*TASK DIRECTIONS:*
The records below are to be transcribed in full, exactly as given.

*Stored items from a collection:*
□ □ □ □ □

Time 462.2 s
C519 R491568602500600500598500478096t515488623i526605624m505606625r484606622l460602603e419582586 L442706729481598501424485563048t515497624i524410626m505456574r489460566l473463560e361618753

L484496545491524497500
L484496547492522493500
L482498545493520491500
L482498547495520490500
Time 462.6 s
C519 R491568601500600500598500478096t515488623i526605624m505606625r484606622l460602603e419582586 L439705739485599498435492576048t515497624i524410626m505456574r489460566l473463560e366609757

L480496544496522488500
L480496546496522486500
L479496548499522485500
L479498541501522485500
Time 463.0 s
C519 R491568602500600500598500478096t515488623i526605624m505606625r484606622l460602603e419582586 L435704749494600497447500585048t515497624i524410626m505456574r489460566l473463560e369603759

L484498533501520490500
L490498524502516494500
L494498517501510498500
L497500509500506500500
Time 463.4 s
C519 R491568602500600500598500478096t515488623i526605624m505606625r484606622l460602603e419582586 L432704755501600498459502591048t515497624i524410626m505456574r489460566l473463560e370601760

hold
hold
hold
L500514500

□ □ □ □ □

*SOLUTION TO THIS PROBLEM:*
Time 462.2 s
C519 R491568602500600500598500478096t515488623i526605624m505606625r484606622l460602603e419582586 L442706729481598501424485563048t515497624i524410626m505456574r489460566l473463560e361618753

L484496545491524497500
L484496547492522493500
L482498545493520491500
L482498547495520490500
Time 462.6 s
C519 R491568601500600500598500478096t515488623i526605624m505606625r484606622l460602603e419582586 L439705739485599498435492576048t515497624i524410626m505456574r489460566l473463560e366609757

L480496544496522488500
L480496546496522486500
L479496548499522485500
L479498541501522485500
Time 463.0 s
C519 R491568602500600500598500478096t515488623i526605624m505606625r484606622l460602603e419582586 L435704749494600497447500585048t515497624i524410626m505456574r489460566l473463560e369603759

L484498533501520490500
L490498524502516494500
L494498517501510498500
L497500509500506500500
Time 463.4 s
C519 R491568602500600500598500478096t515488623i526605624m505606625r484606622l460602603e419582586 L432704755501600498459502591048t515497624i524410626m505456574r489460566l473463560e370601760

hold
hold
hold
L500514500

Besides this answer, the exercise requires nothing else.